We must hold police departments to account, even if the …

We must hold police departments to account, even if the …

Opinion by Sherrilyn Ifill

Of all the ways the Trump administration has tried to roll back Obama-era initiatives, abandoning efforts to address police brutality, bias and misconduct may be one of the most devastating.

After protests broke out across the country following the police killings of Eric Garner in New York and Michael Brown in Missouri in 2014, the Department of Justice (DOJ) under former President Barack Obama began to ramp up its efforts to combat unconstitutional policing.

Obama’s DOJ increased the number of investigations and lawsuits charging local police departments with systemic misconduct using its authority under the Law Enforcement Misconduct statute.The Obama administration also created a bipartisan Task Force on 21st Century Policing that issued a powerful report identifying clear and achievable goals for policing reform, which included building trust with communities, increasing accountability measures for misconduct and re-imagining the recruitment and training of officers to confront issues of racial bias and discrimination.

When President Donald Trump entered the White House, however, his first appointed attorney general, Jeff Sessions, signaled that this would all change under his leadership. Sessions made clear his disapproval of consent decrees — legal agreements between the Justice Department and local governments that can be used to bind police departments to adopt reforms.

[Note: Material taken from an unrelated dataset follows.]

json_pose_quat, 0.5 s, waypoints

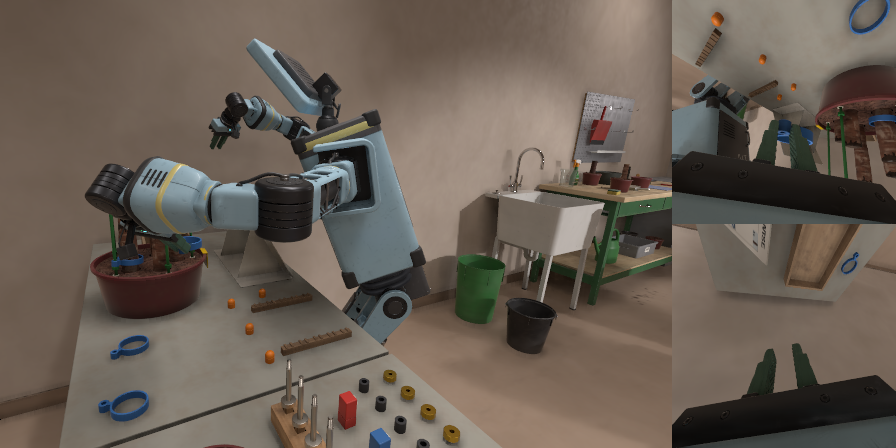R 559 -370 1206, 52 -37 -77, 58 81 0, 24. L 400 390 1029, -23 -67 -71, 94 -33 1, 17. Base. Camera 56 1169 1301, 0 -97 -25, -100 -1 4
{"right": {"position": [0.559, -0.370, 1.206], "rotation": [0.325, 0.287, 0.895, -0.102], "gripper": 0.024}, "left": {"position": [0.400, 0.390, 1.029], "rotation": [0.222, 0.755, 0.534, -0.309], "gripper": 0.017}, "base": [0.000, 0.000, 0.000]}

Sessions also ended the DOJ’s Community Oriented Policing Services (COPS) Office’s comprehensive collaborative assessments — voluntary, reform-oriented evaluations of police practices performed at the request of police departments. And, while Sessions’ DOJ would continue to prosecute individual officers for violations of federal civil rights laws, it would limit its investigation of police departments for engaging in “patterns and practices” of unconstitutional policing and use of consent decrees. President Trump also underscored this new approach to unconstitutional policing by pardoning former sheriff Joe Arpaio, who was convicted of criminal contempt for violating a court order to stop targeting suspected immigrants in a racial profiling case

In fact, in a recent speech to law enforcement, Trump’s current attorney general, William Barr, said Americans “have to start showing, more than they do, the respect and support that law enforcement deserves,” before going on to add, “if communities don’t give that support and respect, they might find themselves without the police protection they need.”

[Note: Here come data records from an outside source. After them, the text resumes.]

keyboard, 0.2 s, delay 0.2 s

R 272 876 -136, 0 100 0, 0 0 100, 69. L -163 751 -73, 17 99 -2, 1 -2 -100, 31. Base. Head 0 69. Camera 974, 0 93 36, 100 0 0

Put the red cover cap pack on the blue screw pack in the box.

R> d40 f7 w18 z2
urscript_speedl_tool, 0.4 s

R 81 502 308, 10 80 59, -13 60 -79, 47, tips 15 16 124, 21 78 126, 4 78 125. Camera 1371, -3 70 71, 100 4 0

The nation’s chief law enforcement officer sent a clear message to African American communities and essentially told them to stop demanding that officers police their communities within the bounds of the US Constitution, or give up the expectation that officers will protect them from crime. This stunning statement further illustrates this administration’s continued and intentional regression when it comes to providing oversight of the nation’s police departments — and demonstrates why it is particularly pressing that the public step up efforts to ensure that law enforcement is transparent and accountable.

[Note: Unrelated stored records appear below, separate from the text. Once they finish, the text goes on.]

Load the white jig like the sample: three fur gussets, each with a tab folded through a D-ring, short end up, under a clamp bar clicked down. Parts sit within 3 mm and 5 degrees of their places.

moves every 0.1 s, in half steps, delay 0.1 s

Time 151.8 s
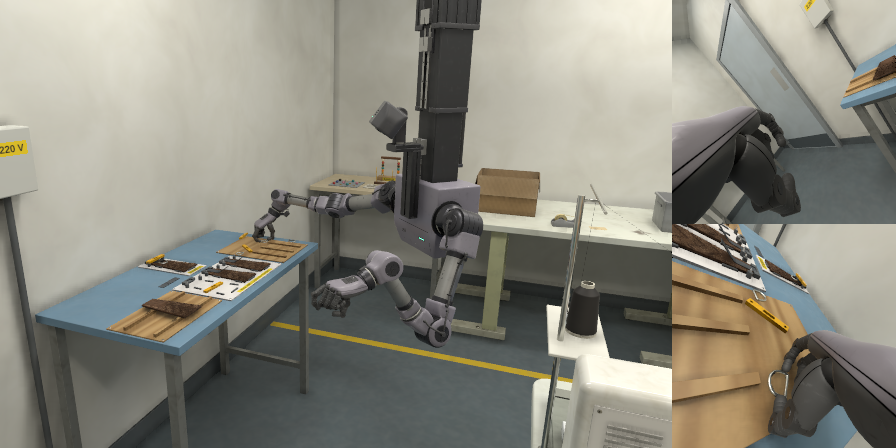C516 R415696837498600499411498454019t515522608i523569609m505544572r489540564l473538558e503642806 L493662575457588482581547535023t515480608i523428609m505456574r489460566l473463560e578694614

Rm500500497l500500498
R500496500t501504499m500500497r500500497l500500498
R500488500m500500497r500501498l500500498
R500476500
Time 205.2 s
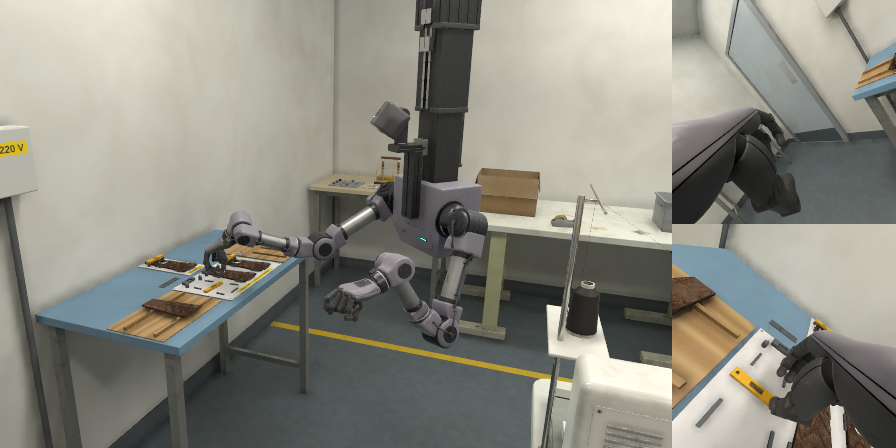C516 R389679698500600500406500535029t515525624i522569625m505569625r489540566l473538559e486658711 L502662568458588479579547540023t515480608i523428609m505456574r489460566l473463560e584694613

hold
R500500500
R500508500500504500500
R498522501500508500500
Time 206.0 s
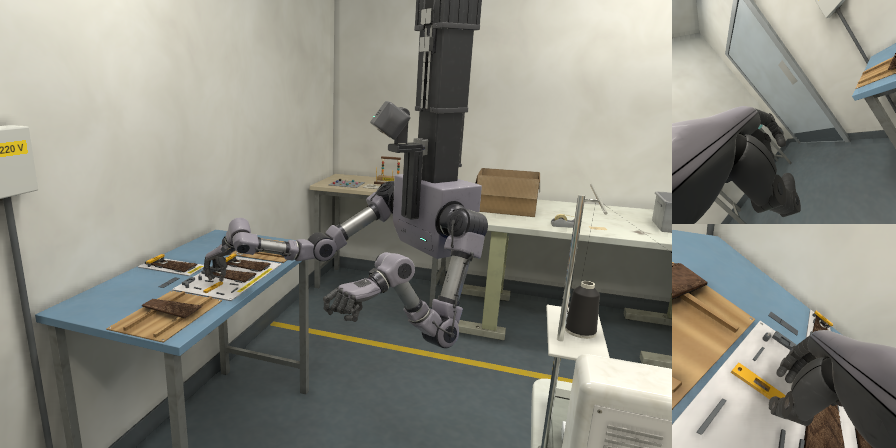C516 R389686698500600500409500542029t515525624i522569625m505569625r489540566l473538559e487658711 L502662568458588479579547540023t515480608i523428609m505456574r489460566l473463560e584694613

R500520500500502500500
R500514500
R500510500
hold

Despite these changes at the federal level, local community activism against police brutality and misconduct remains robust and undiminished. Residents from Tulsa to North Charleston are demanding accountability and change, and are slowly moving the needle on reform. In cities including Baltimore and Chicago, consent decrees requiring police departments to adopt reforms are underway, and residents are working hard to ensure their implementation. The nonprofit Communities United for Police Reform, along with other civil rights organizations, launched an initiative last year to call for the repeal of New York state’s law 50-a, which bars the public from accessing police officers’ disciplinary and complaint records. Campaign Zero, a police reform campaign, has created a multi-factor scorecard that rates levels of police violence, accountability, and approaches to policing in the 100 largest police departments in California. And activists have continued marching and organizing against police violence in communities around the country.

But it would be folly to abandon the demand that the Department of Justice do its part to address police brutality and other policing conduct that does not conform with the constitutional protections of the 4th and 14th Amendments. The DOJ still exercises enormous influence over law enforcement practices in this country. Much of that influence is driven by money, since the DOJ provides hundreds of millions of grant dollars every year to local police departments through a number of programs. In the fiscal year 2019, the department’s COPS Office alone awarded approximately $106 million to support community policing initiatives.

DOJ grant money influences the priorities and practices of law enforcement agencies and officers across the country. And many departments receiving these funds have a track record of misconduct and systemic discrimination. Originally designed to help address local resistance to desegregation after Brown v. Board of Education, Title VI of the Civil Rights Act of 1964 prohibits discrimination in programs that receive federal funding. Crucially, Title VI requires each federal agency that provides federal financial assistance to state, local or private institutions to ensure that funding recipients do not engage in discriminatory practices. And, if funding recipients fail to adhere to the law, they should, under the law, risk losing these funds.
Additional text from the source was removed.